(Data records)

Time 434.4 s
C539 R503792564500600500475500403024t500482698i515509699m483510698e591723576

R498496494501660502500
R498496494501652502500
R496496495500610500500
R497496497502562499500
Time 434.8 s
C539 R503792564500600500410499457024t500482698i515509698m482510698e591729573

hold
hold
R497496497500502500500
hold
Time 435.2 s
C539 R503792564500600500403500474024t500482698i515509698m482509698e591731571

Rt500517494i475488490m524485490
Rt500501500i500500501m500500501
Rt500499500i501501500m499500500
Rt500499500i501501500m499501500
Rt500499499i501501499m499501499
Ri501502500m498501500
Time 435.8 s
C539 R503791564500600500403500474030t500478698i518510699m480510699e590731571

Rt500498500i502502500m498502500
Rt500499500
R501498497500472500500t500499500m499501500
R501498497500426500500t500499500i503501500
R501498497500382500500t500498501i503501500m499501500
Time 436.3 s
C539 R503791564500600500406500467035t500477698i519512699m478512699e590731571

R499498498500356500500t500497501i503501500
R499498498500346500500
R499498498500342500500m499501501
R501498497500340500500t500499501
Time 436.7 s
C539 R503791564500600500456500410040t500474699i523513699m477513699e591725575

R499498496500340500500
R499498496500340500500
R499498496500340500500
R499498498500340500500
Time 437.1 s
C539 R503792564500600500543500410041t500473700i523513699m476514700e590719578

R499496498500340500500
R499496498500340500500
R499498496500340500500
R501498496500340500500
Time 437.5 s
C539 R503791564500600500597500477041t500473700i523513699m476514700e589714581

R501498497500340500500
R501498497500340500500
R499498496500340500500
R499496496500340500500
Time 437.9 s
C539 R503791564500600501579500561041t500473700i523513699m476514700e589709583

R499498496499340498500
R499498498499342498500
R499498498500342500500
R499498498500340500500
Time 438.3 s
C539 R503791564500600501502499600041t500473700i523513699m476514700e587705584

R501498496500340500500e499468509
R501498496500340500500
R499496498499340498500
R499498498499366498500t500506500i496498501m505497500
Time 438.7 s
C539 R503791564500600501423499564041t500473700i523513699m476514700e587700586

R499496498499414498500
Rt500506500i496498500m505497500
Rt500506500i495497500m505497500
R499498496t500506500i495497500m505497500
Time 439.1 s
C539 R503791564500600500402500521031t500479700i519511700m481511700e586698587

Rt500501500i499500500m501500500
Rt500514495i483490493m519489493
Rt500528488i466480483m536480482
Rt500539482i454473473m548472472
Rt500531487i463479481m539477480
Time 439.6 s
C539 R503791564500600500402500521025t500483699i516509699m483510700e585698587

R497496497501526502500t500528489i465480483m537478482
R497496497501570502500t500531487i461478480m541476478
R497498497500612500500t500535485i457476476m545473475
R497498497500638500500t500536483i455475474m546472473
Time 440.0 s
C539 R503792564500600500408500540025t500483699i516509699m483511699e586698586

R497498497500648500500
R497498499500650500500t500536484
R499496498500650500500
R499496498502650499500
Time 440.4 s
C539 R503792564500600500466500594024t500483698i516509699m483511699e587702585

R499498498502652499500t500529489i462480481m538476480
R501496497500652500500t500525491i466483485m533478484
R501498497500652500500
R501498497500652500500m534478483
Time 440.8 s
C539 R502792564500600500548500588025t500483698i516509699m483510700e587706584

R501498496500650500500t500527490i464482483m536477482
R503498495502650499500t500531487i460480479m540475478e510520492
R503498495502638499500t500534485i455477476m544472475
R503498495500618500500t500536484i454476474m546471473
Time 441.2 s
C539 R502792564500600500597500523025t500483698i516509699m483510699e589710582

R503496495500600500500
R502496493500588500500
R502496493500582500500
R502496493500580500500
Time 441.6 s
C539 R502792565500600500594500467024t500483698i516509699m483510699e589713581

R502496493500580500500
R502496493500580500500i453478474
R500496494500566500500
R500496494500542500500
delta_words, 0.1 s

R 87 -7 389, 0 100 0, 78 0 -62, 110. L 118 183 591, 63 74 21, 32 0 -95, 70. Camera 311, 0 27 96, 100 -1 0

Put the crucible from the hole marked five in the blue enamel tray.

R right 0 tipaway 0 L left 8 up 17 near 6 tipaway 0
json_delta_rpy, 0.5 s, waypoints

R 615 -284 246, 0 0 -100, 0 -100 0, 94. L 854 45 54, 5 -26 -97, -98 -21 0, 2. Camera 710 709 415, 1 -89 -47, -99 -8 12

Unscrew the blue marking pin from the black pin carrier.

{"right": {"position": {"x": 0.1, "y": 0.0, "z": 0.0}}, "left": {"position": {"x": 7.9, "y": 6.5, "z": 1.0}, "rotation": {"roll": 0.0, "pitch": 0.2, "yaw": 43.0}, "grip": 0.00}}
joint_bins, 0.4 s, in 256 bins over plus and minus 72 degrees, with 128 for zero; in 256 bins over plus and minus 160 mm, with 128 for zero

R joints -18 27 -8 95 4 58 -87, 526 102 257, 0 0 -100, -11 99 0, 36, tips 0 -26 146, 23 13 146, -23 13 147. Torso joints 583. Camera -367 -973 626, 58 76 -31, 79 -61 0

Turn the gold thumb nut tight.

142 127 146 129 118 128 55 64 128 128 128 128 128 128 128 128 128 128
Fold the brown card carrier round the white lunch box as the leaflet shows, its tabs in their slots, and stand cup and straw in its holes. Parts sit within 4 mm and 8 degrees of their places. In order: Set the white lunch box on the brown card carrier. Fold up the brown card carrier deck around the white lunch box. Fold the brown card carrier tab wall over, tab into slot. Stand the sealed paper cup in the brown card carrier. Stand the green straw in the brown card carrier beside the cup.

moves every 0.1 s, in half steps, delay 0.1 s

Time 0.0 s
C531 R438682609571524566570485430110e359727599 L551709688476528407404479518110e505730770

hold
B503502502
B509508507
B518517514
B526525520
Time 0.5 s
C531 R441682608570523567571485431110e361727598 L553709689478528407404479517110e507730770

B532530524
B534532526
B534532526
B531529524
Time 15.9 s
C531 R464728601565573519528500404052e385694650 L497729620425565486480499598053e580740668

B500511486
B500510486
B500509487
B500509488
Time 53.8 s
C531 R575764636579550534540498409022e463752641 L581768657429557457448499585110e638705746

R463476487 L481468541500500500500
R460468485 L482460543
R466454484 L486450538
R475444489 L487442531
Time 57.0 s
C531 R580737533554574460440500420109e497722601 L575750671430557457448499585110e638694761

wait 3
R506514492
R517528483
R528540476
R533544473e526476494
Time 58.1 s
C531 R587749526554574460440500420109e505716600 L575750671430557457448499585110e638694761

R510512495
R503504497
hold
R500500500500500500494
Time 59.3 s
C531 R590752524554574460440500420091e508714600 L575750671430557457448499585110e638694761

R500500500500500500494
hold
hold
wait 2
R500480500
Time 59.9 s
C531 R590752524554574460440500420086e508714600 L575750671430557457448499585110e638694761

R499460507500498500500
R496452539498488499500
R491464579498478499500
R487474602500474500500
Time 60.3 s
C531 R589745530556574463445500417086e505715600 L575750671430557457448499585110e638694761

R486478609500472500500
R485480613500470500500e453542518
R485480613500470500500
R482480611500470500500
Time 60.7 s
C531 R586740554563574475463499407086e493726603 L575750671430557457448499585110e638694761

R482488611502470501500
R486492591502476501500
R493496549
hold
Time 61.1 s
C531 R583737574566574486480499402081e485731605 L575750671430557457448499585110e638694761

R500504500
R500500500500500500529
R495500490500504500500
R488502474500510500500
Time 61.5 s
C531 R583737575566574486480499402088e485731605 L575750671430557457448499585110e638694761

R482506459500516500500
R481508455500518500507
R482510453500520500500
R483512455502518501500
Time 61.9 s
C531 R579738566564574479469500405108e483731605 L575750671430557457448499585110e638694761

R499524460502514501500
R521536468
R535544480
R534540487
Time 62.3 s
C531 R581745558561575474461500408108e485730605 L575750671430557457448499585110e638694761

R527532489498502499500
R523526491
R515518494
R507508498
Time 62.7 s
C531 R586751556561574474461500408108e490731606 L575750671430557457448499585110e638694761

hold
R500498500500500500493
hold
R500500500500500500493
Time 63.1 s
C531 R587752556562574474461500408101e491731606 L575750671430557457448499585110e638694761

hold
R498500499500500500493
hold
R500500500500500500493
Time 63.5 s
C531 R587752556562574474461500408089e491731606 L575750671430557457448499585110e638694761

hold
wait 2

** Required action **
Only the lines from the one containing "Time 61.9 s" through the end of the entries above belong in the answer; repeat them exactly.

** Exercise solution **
Time 61.9 s
C531 R579738566564574479469500405108e483731605 L575750671430557457448499585110e638694761

R499524460502514501500
R521536468
R535544480
R534540487
Time 62.3 s
C531 R581745558561575474461500408108e485730605 L575750671430557457448499585110e638694761

R527532489498502499500
R523526491
R515518494
R507508498
Time 62.7 s
C531 R586751556561574474461500408108e490731606 L575750671430557457448499585110e638694761

hold
R500498500500500500493
hold
R500500500500500500493
Time 63.1 s
C531 R587752556562574474461500408101e491731606 L575750671430557457448499585110e638694761

hold
R498500499500500500493
hold
R500500500500500500493
Time 63.5 s
C531 R587752556562574474461500408089e491731606 L575750671430557457448499585110e638694761

hold
wait 2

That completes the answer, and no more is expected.